The lead ship in the escorting array slowed until it was only a couple of kilometers ahead of Praise of Folly and began flashing its lights on and off. After a minute or so, the scout pilot understood. "Folly, if you will."
"So it is," the computer said, but went after the alien in spite of his slip of the tongue. Spaceports on civilized worlds have a depressing sameness; it is next to impossible to make vast expanses of concrete interesting. The perimeter buildings, though, caught Chang's eye when Praise of Folly dipped below the last cloudbank; they had the massive look of fortifications. Atmospheric flyers screamed overhead as Praise of Folly touched down near the center of the field. Gun-carrying armored vehicles that reminded Chang of the ones he had seen in B'kila's ancient tape rumbled toward the ship.
There were also footsoldiers running across the concrete. Chang turned up the magnification on his vision screen. The aliens were fairly humanoid, taller and thinner than Terrans, with knees that bent in the opposite direction.

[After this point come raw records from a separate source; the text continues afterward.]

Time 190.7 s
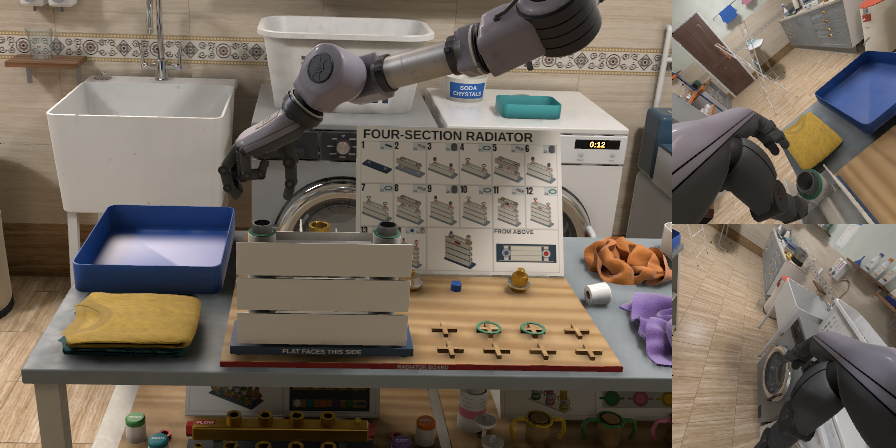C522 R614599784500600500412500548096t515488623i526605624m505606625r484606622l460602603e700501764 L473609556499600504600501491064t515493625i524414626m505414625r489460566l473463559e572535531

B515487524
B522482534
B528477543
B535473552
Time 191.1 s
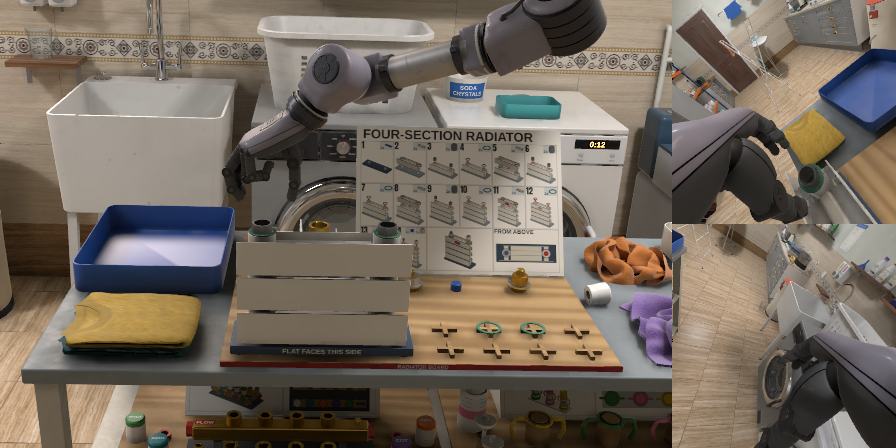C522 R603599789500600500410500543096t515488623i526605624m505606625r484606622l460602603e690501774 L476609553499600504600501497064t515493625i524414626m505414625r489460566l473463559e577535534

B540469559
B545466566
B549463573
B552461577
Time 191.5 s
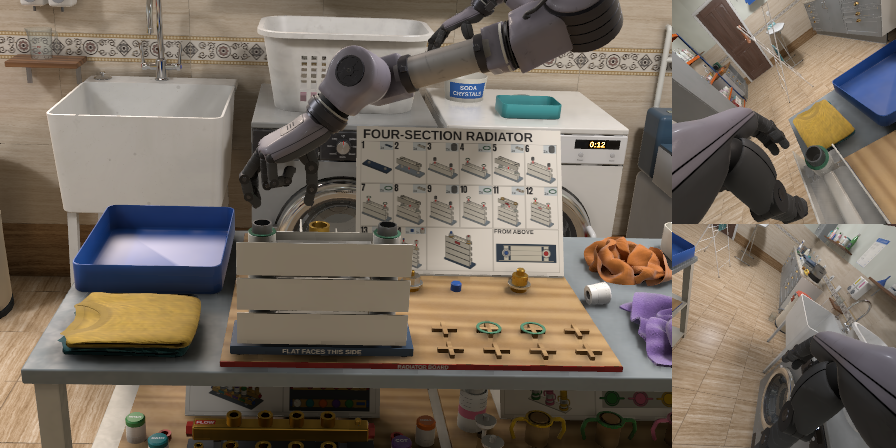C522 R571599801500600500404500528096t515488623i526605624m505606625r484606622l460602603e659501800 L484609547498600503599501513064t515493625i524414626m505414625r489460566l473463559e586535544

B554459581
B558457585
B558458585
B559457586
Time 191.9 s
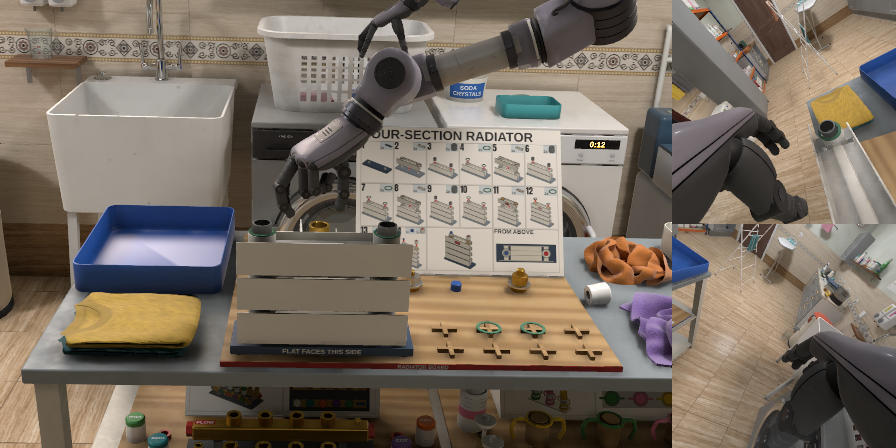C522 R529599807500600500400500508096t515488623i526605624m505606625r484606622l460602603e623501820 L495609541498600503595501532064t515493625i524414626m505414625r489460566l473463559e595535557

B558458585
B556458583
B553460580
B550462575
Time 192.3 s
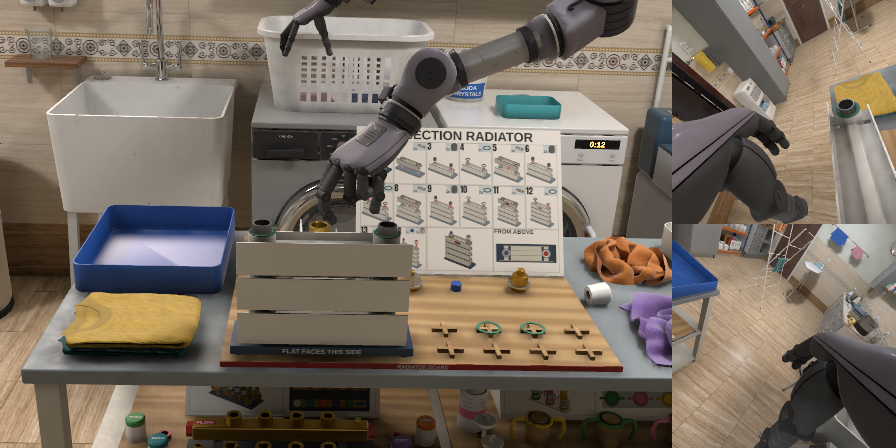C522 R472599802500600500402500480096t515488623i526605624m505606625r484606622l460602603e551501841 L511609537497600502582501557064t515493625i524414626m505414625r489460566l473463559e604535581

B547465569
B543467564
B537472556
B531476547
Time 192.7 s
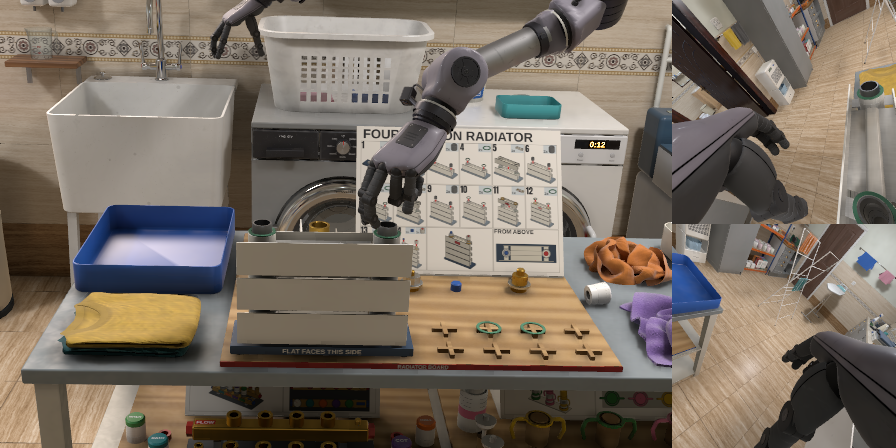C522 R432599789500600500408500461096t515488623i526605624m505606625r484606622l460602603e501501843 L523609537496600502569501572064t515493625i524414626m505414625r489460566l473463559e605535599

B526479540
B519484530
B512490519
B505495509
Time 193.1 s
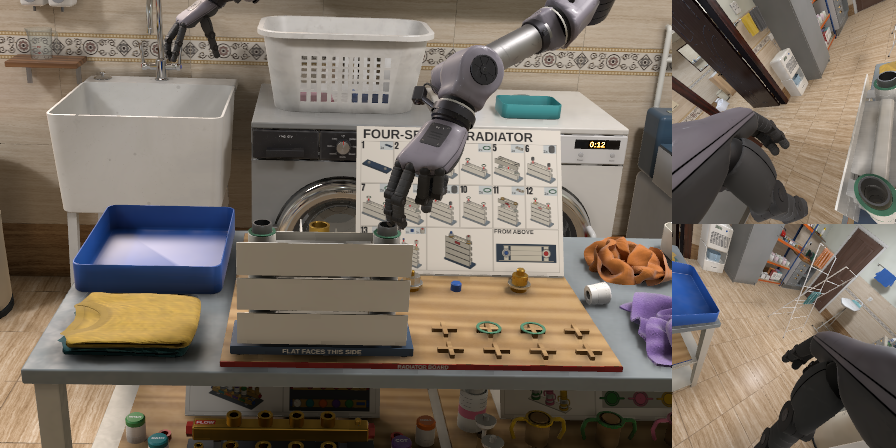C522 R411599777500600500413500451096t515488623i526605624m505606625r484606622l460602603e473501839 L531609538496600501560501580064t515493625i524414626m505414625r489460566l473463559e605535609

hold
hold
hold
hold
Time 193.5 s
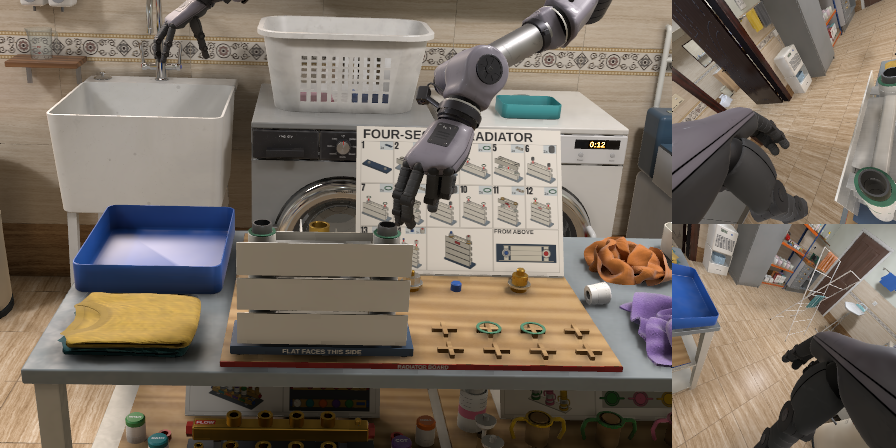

They had narrow, foxlike faces, long jaws, and blunt carnivore teeth. Thick reddish-yellow hair covered most of their bodies; they went nude except for boots, belts with bulging pouches, and helmets.
Their hand-weapons gave the scout pilot a momentary start. The guns' curved magazines reminded him of the Kalashnikovs that were still ubiquitous in human space. He quickly saw, though, that it was only coincidence; the rest of the design was not similar at all.
He checked the atmosphere analysis. The air seemed good enough, barring some noxious oxides of nitrogen and sulfides that probably came for the noisy, smoke belching iron monsters out there. He didn't worry about diseases. Few alien germs found humans tasty, and his broad-spectrum immunity shots left him doubly safe.